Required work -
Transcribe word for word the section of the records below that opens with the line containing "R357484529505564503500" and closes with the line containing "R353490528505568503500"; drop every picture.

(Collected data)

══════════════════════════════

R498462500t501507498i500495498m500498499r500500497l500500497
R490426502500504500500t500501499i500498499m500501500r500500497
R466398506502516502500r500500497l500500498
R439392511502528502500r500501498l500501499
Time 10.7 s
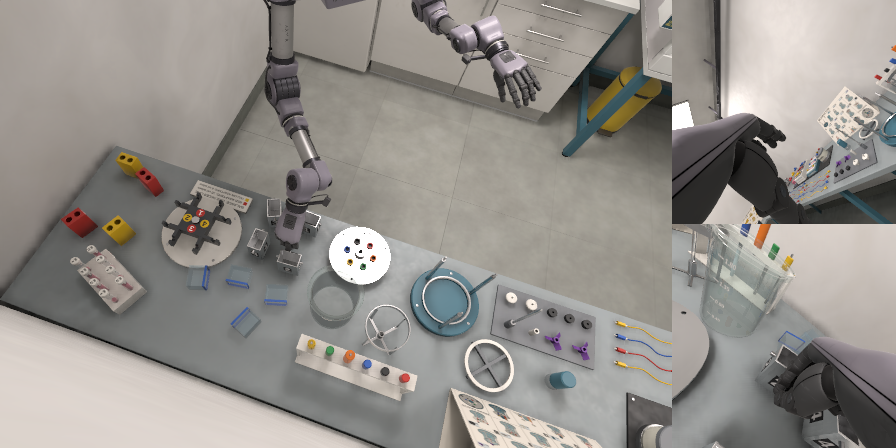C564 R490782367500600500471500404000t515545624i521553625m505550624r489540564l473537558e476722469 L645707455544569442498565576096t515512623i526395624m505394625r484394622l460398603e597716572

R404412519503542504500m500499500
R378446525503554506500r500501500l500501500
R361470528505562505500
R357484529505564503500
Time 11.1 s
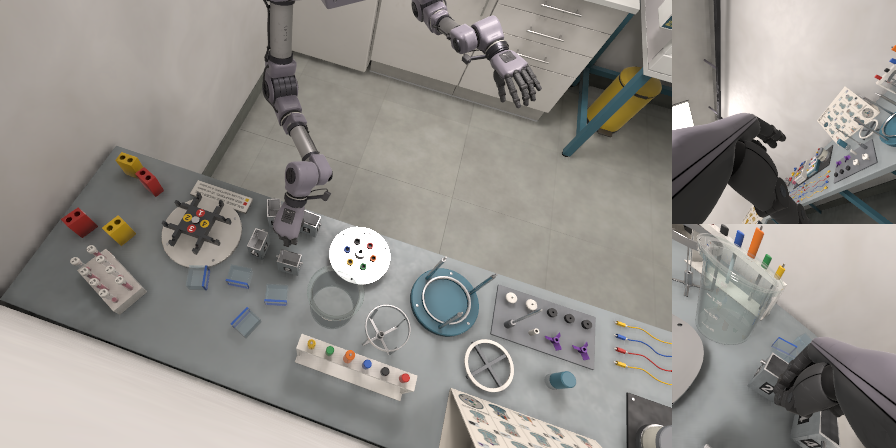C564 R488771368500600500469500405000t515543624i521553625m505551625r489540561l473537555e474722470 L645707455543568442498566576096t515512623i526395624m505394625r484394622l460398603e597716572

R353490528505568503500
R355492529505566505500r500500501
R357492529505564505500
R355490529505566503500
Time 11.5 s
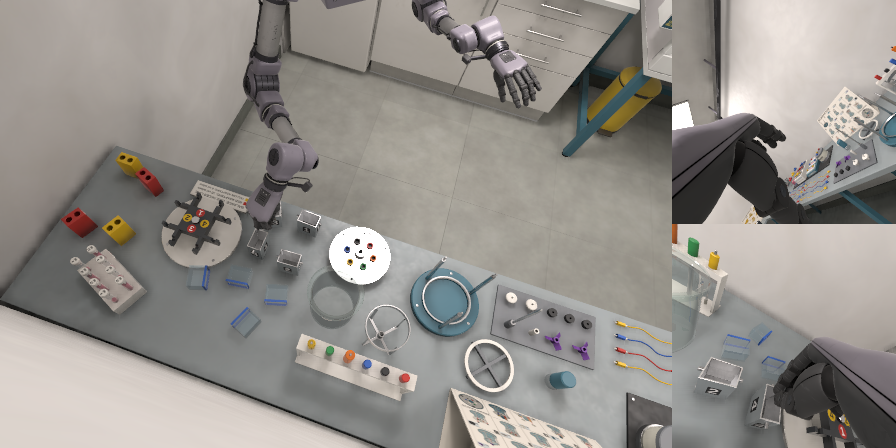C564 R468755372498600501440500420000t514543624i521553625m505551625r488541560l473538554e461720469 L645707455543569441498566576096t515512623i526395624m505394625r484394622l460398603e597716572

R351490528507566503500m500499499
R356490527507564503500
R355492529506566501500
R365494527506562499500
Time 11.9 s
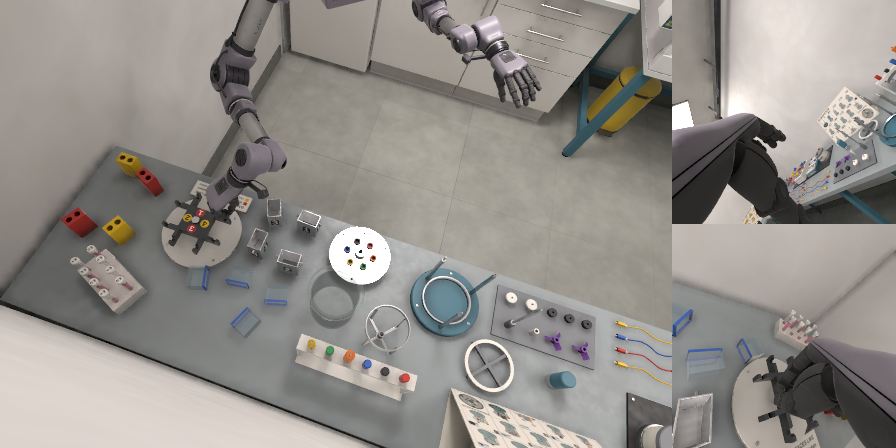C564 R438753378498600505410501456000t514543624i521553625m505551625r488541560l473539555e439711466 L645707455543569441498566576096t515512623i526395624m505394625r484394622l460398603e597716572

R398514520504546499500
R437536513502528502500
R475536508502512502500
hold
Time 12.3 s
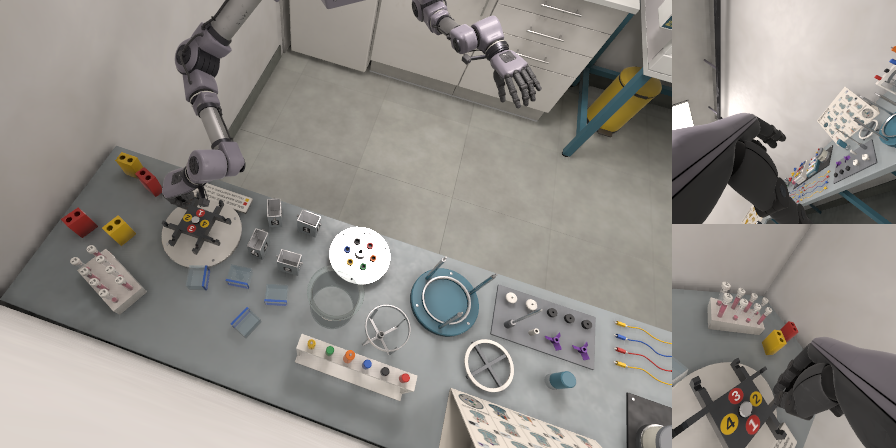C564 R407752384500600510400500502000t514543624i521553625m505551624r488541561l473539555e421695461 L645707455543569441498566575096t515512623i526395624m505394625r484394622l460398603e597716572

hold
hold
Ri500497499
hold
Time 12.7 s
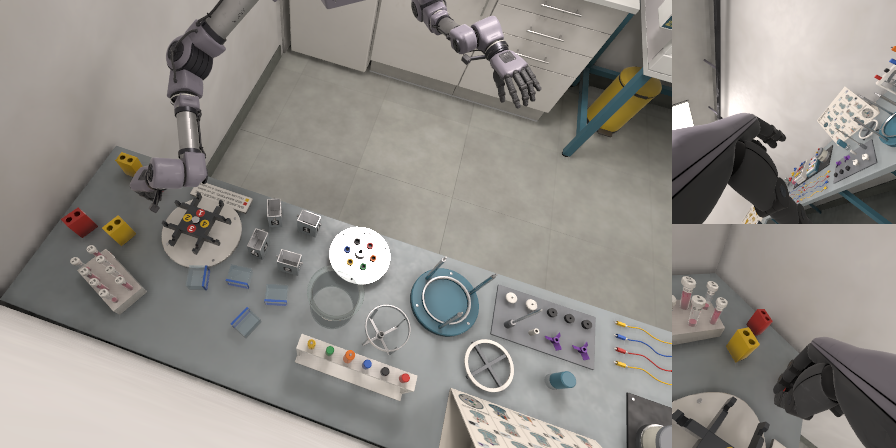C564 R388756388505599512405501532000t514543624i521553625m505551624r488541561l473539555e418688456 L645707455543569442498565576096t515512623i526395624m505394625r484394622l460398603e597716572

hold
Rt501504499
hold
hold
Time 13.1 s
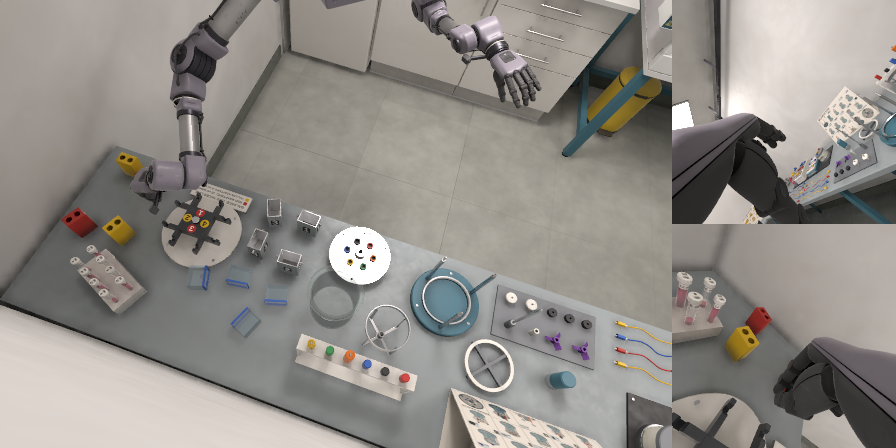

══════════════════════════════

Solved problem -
R357484529505564503500
Time 11.1 s
C564 R488771368500600500469500405000t515543624i521553625m505551625r489540561l473537555e474722470 L645707455543568442498566576096t515512623i526395624m505394625r484394622l460398603e597716572

R353490528505568503500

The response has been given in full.